En d'autres termes, ce que les astronomes voient est le premier bloc de construction des grandes galaxies actuelles. Cette découverte concorde bien avec notre compréhension actuelle du processus de formation des galaxies correspondant à une accumulation successive des grandes galaxies observée aujourd'hui à travers de nombreuses fusions de «blocs de construction», des galaxies plus petites et plus jeunes formées dans le passé.

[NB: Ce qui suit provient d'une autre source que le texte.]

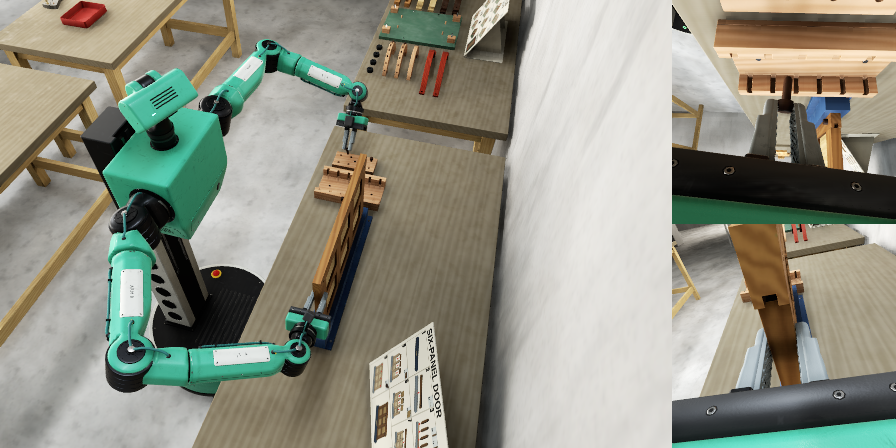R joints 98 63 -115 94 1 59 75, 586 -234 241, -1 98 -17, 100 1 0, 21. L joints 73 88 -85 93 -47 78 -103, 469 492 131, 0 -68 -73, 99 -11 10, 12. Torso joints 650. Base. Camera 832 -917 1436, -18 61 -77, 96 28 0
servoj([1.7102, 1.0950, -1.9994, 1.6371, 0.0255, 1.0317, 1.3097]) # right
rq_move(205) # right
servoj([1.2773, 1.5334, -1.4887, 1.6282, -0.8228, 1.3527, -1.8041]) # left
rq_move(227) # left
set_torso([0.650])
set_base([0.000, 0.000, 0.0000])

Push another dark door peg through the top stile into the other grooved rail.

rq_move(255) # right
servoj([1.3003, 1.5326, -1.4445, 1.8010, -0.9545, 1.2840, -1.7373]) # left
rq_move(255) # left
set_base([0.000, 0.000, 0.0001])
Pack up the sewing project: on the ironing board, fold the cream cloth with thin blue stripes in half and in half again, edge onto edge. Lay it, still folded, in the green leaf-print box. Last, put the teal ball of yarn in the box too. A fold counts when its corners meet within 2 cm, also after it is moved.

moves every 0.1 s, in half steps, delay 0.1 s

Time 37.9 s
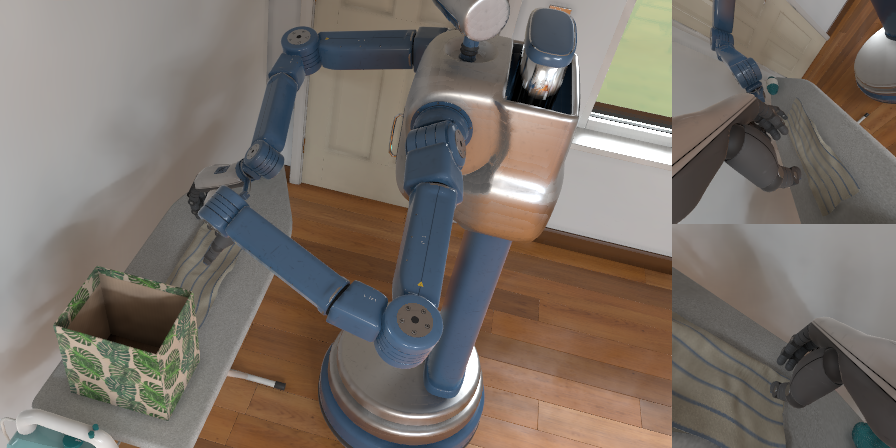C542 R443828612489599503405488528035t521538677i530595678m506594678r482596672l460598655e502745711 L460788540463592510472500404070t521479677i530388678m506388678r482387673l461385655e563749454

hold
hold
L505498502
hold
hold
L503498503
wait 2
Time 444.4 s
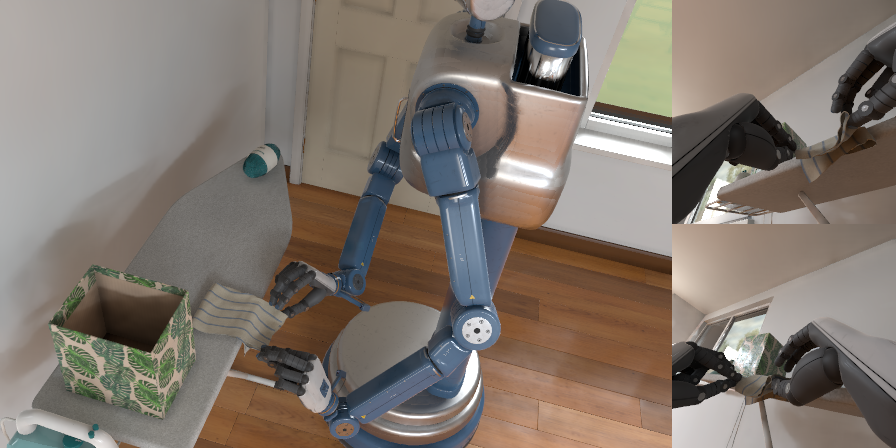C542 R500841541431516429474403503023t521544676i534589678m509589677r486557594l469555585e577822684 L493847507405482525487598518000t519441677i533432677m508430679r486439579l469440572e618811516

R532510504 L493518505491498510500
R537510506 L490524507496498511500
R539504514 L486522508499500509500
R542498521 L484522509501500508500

Ce sont ces blocs de construction qui ont peut-être fourni les premières sources de lumière qui ont levé le brouillard au-dessus de l'Univers et mis fin au Moyen Âge.

Pour Roser Pell ?, de l'Observatoire Midi-Pyrénées (France) et co-responsable de l'équipe, «ces observations montrent que dans d'excellentes conditions de ciel comme celles de l'Observatoire Paranal de l'ESO, et en utilisant des lentilles gravitationnelles fortes, des observations directes des galaxies lointaines proches de l'âge des ténèbres sont réalisables avec les meilleurs télescopes au sol. »

L'autre co-leader de l'équipe, Daniel Schaerer de l'Observatoire et Université de Genève (Suisse), est ravi: "Cette découverte ouvre la voie à de futures explorations des premières étoiles et galaxies du premier Univers."

Plus d'information
Les informations présentées dans ce communiqué de presse sont basées sur un article de recherche de la revue de recherche européenne «Astronomy & Astrophysics» (A&A, volume 416, page L35; «ISAAC / VLT observations of a lensed galaxy at z = 10.0» de Roser Pell? , Daniel Schaerer, Johan Richard, Jean-François Le Borgne et Jean-Paul Kneib). Il est disponible sur le Web sur le site Web d'EDP.